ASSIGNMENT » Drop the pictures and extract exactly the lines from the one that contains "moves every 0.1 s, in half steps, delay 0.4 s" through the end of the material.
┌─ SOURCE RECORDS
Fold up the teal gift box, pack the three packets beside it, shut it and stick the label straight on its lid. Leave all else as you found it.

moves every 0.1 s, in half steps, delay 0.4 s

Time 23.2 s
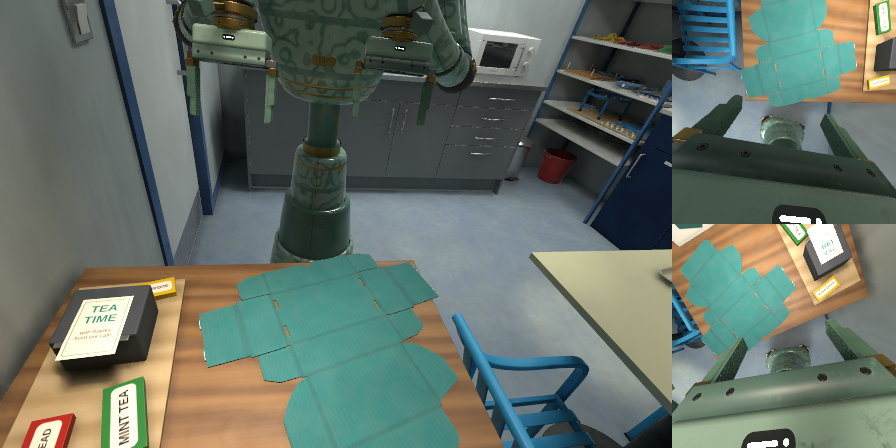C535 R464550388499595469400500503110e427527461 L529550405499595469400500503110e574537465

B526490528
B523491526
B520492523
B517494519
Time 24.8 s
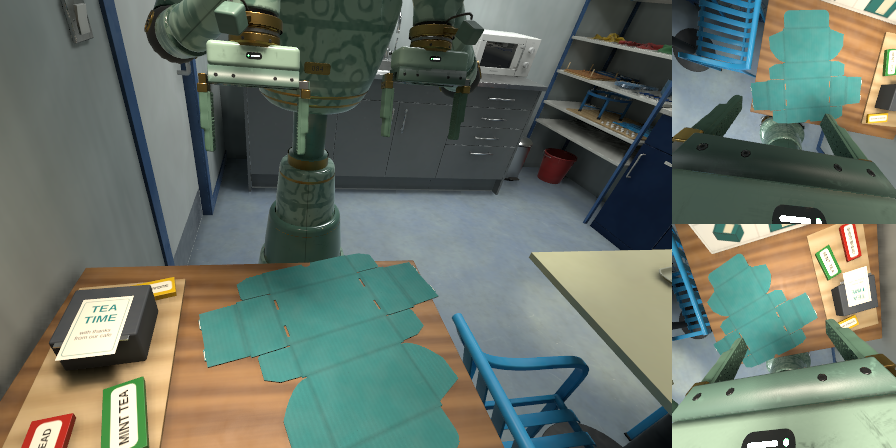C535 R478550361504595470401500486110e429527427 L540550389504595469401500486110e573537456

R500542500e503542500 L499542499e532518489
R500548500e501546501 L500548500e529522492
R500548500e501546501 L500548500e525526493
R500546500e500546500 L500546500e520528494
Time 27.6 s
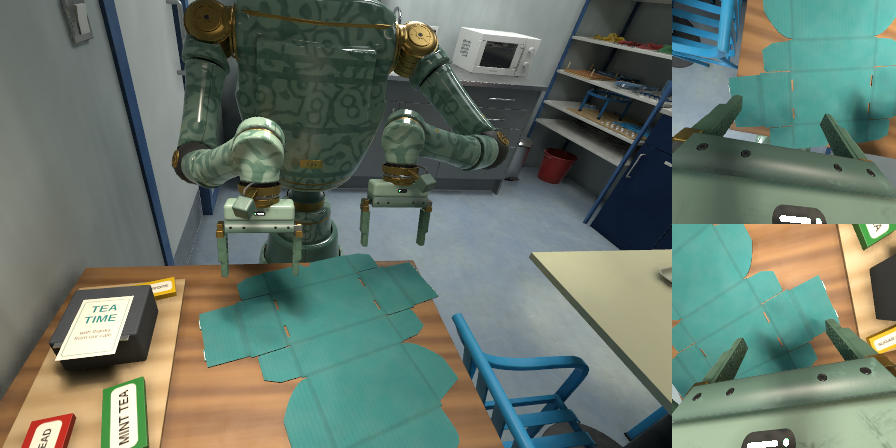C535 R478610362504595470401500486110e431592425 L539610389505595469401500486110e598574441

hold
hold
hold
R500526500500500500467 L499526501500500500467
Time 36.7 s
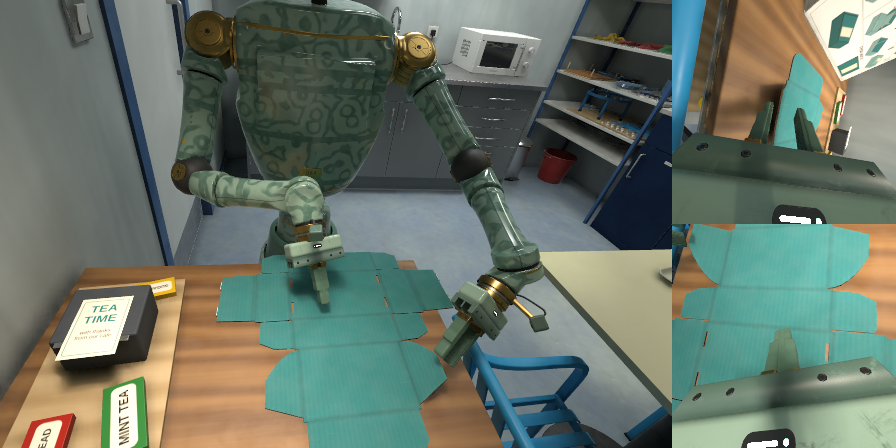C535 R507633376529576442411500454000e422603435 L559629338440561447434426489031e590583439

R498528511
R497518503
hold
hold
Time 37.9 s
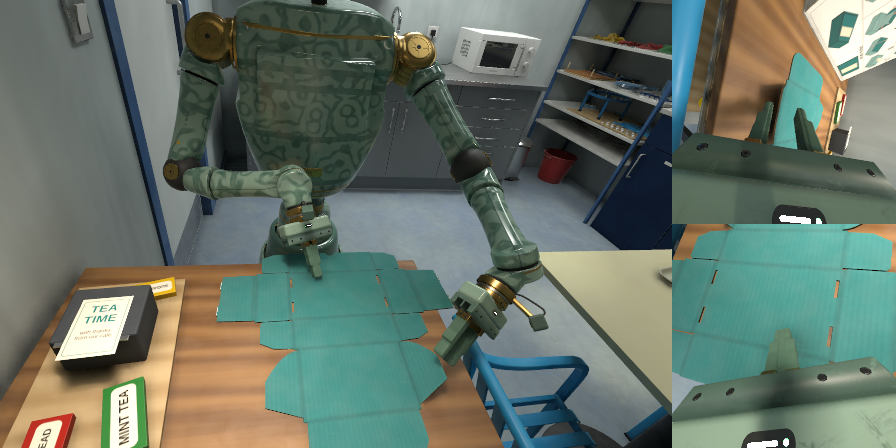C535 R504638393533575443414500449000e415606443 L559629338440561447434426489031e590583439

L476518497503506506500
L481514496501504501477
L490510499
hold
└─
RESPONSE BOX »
moves every 0.1 s, in half steps, delay 0.4 s

Time 23.2 s
C535 R464550388499595469400500503110e427527461 L529550405499595469400500503110e574537465

B526490528
B523491526
B520492523
B517494519
Time 24.8 s
C535 R478550361504595470401500486110e429527427 L540550389504595469401500486110e573537456

R500542500e503542500 L499542499e532518489
R500548500e501546501 L500548500e529522492
R500548500e501546501 L500548500e525526493
R500546500e500546500 L500546500e520528494
Time 27.6 s
C535 R478610362504595470401500486110e431592425 L539610389505595469401500486110e598574441

hold
hold
hold
R500526500500500500467 L499526501500500500467
Time 36.7 s
C535 R507633376529576442411500454000e422603435 L559629338440561447434426489031e590583439

R498528511
R497518503
hold
hold
Time 37.9 s
C535 R504638393533575443414500449000e415606443 L559629338440561447434426489031e590583439

L476518497503506506500
L481514496501504501477
L490510499
hold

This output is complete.